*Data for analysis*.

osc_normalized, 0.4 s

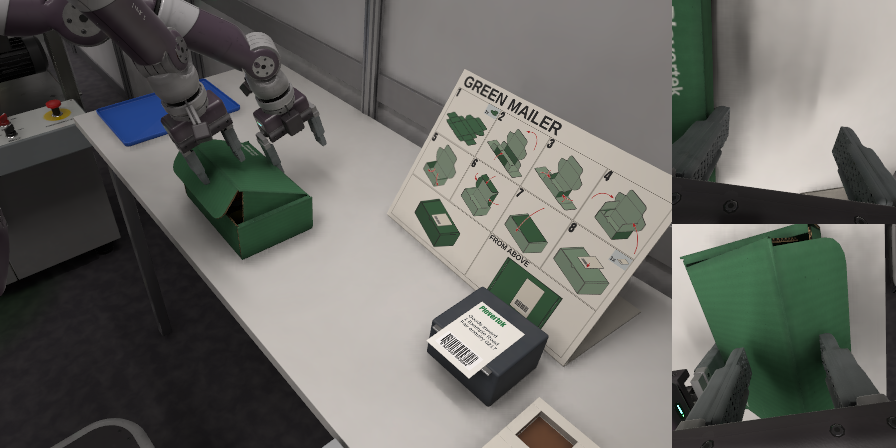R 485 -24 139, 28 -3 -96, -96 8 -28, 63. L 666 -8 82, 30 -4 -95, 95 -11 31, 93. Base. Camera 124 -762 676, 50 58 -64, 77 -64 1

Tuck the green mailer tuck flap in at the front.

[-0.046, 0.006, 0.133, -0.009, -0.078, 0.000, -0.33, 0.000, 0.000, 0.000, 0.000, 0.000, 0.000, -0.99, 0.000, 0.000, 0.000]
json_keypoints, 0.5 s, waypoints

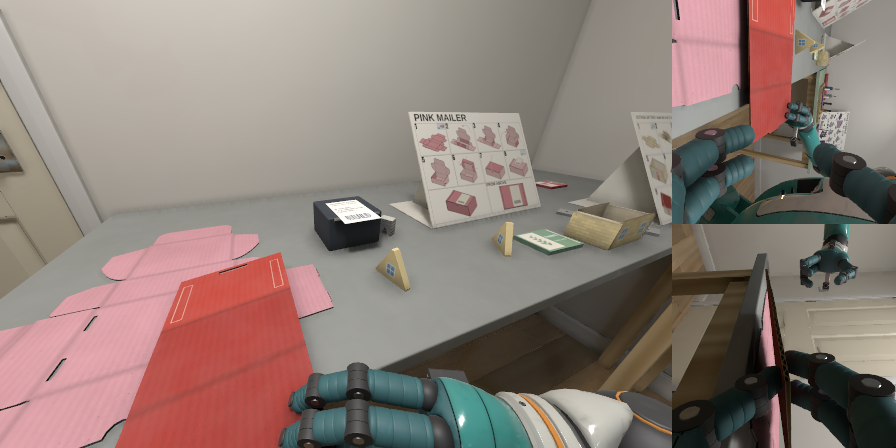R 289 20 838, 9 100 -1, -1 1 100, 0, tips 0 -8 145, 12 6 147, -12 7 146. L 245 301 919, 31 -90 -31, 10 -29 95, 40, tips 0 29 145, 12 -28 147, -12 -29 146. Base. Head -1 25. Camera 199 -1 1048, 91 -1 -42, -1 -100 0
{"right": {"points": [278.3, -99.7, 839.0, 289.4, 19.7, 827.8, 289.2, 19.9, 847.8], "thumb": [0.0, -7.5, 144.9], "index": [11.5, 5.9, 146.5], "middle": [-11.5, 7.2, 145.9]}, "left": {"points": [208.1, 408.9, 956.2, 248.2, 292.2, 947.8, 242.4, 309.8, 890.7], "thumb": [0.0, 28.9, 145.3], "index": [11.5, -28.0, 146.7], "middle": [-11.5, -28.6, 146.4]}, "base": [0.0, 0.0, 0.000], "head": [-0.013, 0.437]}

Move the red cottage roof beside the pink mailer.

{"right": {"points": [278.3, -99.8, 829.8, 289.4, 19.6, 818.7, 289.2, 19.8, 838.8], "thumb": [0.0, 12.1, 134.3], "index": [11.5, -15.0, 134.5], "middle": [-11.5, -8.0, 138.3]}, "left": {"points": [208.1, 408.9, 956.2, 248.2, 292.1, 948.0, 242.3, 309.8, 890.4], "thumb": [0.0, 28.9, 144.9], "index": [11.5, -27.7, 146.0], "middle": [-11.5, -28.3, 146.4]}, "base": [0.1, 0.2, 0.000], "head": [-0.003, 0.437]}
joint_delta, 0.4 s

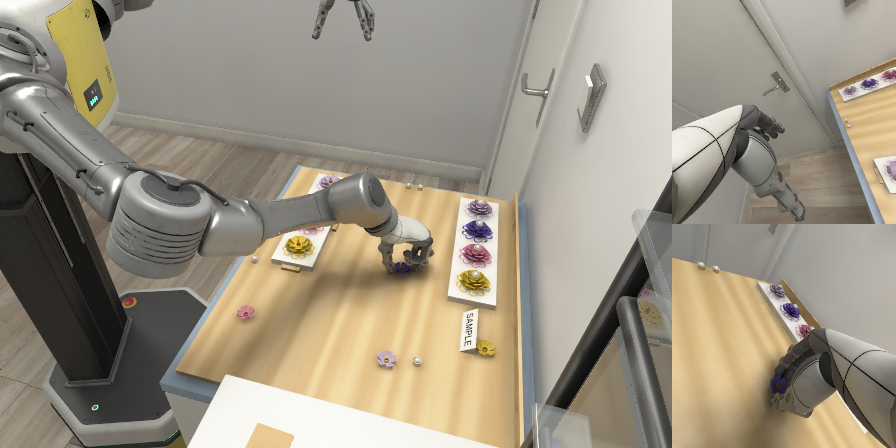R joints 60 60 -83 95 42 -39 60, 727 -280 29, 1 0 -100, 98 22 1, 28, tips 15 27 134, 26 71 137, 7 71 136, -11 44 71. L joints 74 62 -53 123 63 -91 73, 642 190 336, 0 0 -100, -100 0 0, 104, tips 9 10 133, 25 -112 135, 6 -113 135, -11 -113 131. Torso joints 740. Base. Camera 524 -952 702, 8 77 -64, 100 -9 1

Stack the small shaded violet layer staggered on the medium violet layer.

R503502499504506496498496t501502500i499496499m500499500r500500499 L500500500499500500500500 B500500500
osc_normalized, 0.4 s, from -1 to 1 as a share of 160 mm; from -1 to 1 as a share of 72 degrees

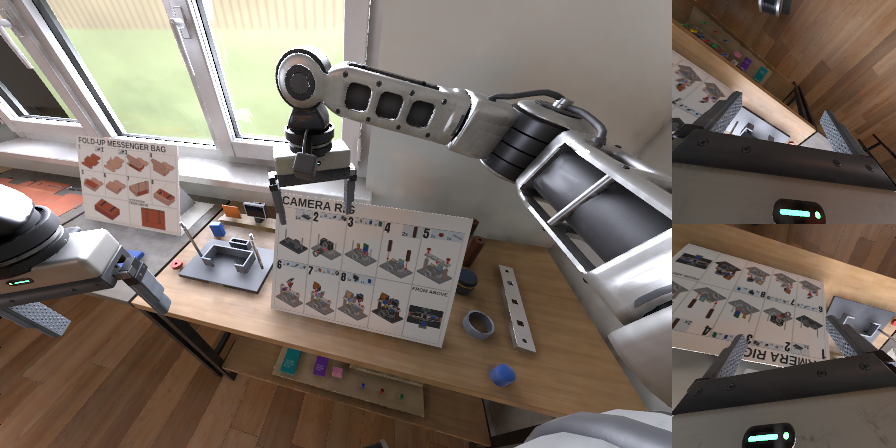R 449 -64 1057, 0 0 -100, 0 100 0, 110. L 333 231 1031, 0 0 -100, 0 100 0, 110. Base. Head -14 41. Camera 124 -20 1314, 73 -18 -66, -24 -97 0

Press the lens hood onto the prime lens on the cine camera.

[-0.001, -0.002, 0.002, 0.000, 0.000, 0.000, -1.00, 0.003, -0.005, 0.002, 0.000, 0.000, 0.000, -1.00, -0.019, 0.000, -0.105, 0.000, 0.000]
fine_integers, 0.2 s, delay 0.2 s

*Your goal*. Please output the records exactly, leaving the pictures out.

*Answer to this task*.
osc_normalized, 0.4 s

R 485 -24 139, 28 -3 -96, -96 8 -28, 63. L 666 -8 82, 30 -4 -95, 95 -11 31, 93. Base. Camera 124 -762 676, 50 58 -64, 77 -64 1

Tuck the green mailer tuck flap in at the front.

[-0.046, 0.006, 0.133, -0.009, -0.078, 0.000, -0.33, 0.000, 0.000, 0.000, 0.000, 0.000, 0.000, -0.99, 0.000, 0.000, 0.000]
json_keypoints, 0.5 s, waypoints

R 289 20 838, 9 100 -1, -1 1 100, 0, tips 0 -8 145, 12 6 147, -12 7 146. L 245 301 919, 31 -90 -31, 10 -29 95, 40, tips 0 29 145, 12 -28 147, -12 -29 146. Base. Head -1 25. Camera 199 -1 1048, 91 -1 -42, -1 -100 0
{"right": {"points": [278.3, -99.7, 839.0, 289.4, 19.7, 827.8, 289.2, 19.9, 847.8], "thumb": [0.0, -7.5, 144.9], "index": [11.5, 5.9, 146.5], "middle": [-11.5, 7.2, 145.9]}, "left": {"points": [208.1, 408.9, 956.2, 248.2, 292.2, 947.8, 242.4, 309.8, 890.7], "thumb": [0.0, 28.9, 145.3], "index": [11.5, -28.0, 146.7], "middle": [-11.5, -28.6, 146.4]}, "base": [0.0, 0.0, 0.000], "head": [-0.013, 0.437]}

Move the red cottage roof beside the pink mailer.

{"right": {"points": [278.3, -99.8, 829.8, 289.4, 19.6, 818.7, 289.2, 19.8, 838.8], "thumb": [0.0, 12.1, 134.3], "index": [11.5, -15.0, 134.5], "middle": [-11.5, -8.0, 138.3]}, "left": {"points": [208.1, 408.9, 956.2, 248.2, 292.1, 948.0, 242.3, 309.8, 890.4], "thumb": [0.0, 28.9, 144.9], "index": [11.5, -27.7, 146.0], "middle": [-11.5, -28.3, 146.4]}, "base": [0.1, 0.2, 0.000], "head": [-0.003, 0.437]}
joint_delta, 0.4 s

R joints 60 60 -83 95 42 -39 60, 727 -280 29, 1 0 -100, 98 22 1, 28, tips 15 27 134, 26 71 137, 7 71 136, -11 44 71. L joints 74 62 -53 123 63 -91 73, 642 190 336, 0 0 -100, -100 0 0, 104, tips 9 10 133, 25 -112 135, 6 -113 135, -11 -113 131. Torso joints 740. Base. Camera 524 -952 702, 8 77 -64, 100 -9 1

Stack the small shaded violet layer staggered on the medium violet layer.

R503502499504506496498496t501502500i499496499m500499500r500500499 L500500500499500500500500 B500500500
osc_normalized, 0.4 s, from -1 to 1 as a share of 160 mm; from -1 to 1 as a share of 72 degrees

R 449 -64 1057, 0 0 -100, 0 100 0, 110. L 333 231 1031, 0 0 -100, 0 100 0, 110. Base. Head -14 41. Camera 124 -20 1314, 73 -18 -66, -24 -97 0

Press the lens hood onto the prime lens on the cine camera.

[-0.001, -0.002, 0.002, 0.000, 0.000, 0.000, -1.00, 0.003, -0.005, 0.002, 0.000, 0.000, 0.000, -1.00, -0.019, 0.000, -0.105, 0.000, 0.000]
fine_integers, 0.2 s, delay 0.2 s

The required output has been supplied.